Analyzing Marathon Data

Originally published: Oct 3, 2022

Update: I completed the race! Skip to the end to see my results.

I’ll be at the starting line of the Chicago Marathon in less than a week. With so little time left, I am now reducing my mileage so my body will be fresh for the race.

Since I can’t do any more training to improve my fitness, the only thing left to do is think about my race strategy. This will be my first marathon, so it’s hard to know what to expect.

Fortunately, all the times from last year’s Chicago Marathon are available online. With a small amount of effort, I downloaded the data for all 26,000 people who ran the race.

Data Sample
A sample of the five fastest runners in 2021 Chicago Marathon

While exploring how to run faster is fun, it isn’t my only goal. Honestly, I’m primarily focused on finishing the race without injuring myself.

Nevertheless, I was curious if I could learn anything to improve my chances of running a good race using data. So with that being said, let’s dive in.

Note: if you’d like to recreate or run this analysis with your own data, check out the code here: kmax12/marathon_analysis

Pacing Strategy

In some sense, the race strategy is simple. To hit my goal of running sub-4 hours, I need an average pace of 9 minutes and 9 seconds per mile.

However, even though the Chicago Marathon course is relatively flat, I can see in the data it’s unlikely I’ll run each mile split at a perfectly even pace.

The published data contains the total elapsed time for each runner after every 5 kilometers and the half marathon distance. Using these times, I can calculate split paces for each runner at various points in the race.

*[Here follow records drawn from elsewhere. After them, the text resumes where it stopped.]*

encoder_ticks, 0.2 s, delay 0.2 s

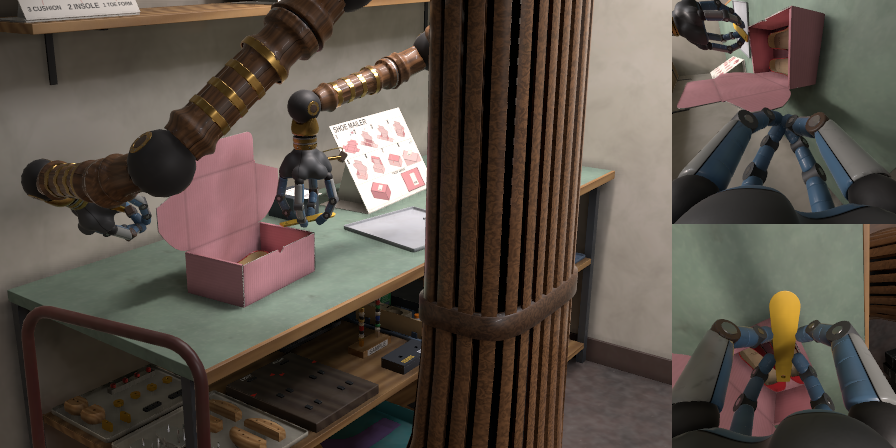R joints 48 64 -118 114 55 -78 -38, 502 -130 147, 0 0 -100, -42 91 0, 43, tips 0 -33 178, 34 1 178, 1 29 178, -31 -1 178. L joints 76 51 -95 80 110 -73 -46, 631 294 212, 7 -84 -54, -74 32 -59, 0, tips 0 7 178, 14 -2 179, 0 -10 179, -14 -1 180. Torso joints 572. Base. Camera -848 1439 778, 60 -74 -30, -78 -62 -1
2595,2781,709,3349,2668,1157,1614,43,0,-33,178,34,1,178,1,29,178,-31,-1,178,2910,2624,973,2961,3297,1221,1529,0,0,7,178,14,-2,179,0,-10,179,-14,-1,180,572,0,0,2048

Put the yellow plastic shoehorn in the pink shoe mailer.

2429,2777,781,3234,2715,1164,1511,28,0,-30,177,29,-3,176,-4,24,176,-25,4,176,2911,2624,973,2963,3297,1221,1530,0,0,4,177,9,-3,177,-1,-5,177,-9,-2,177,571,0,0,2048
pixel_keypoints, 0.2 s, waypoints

I wanted to focus on casual runners like myself, so I filtered down to runners who finished the race with 8:40/mi - 9:20/mi splits and plotted their average pace per split.

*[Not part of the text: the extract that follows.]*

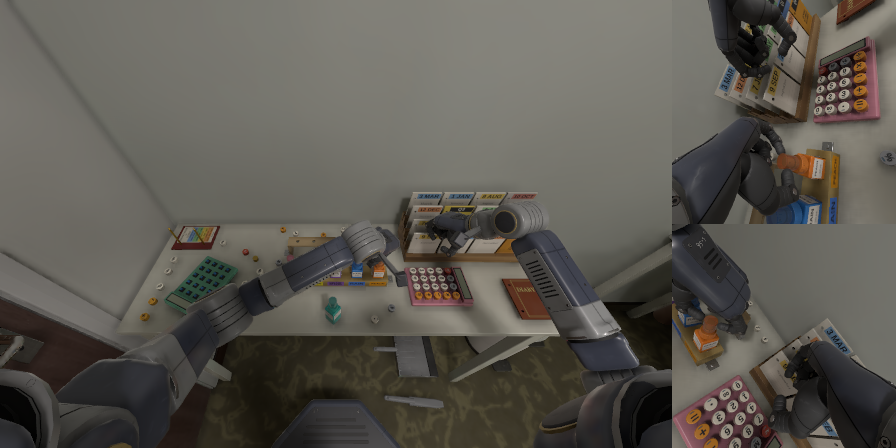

Psst..view on a desktop for interactive graphs!

This plot shows that, on average, the pace stays relatively flat (and below a 4-hour finishing pace) for the race’s first hal, but increases afterward. In particular, the rate at which runners slow down starts accelerating around 25km (approx. 15.5 mi).

While seeing this trend helps me understand what to expect, it doesn’t provide direct guidance on running a better race. Instead, we must look at what separates runners who ran “good” or “bad” races to develop actionable strategy ideas.

Who Ran a Good Race?

One challenge with analyzing this data is that it’s hard to know each individual runner’s goal.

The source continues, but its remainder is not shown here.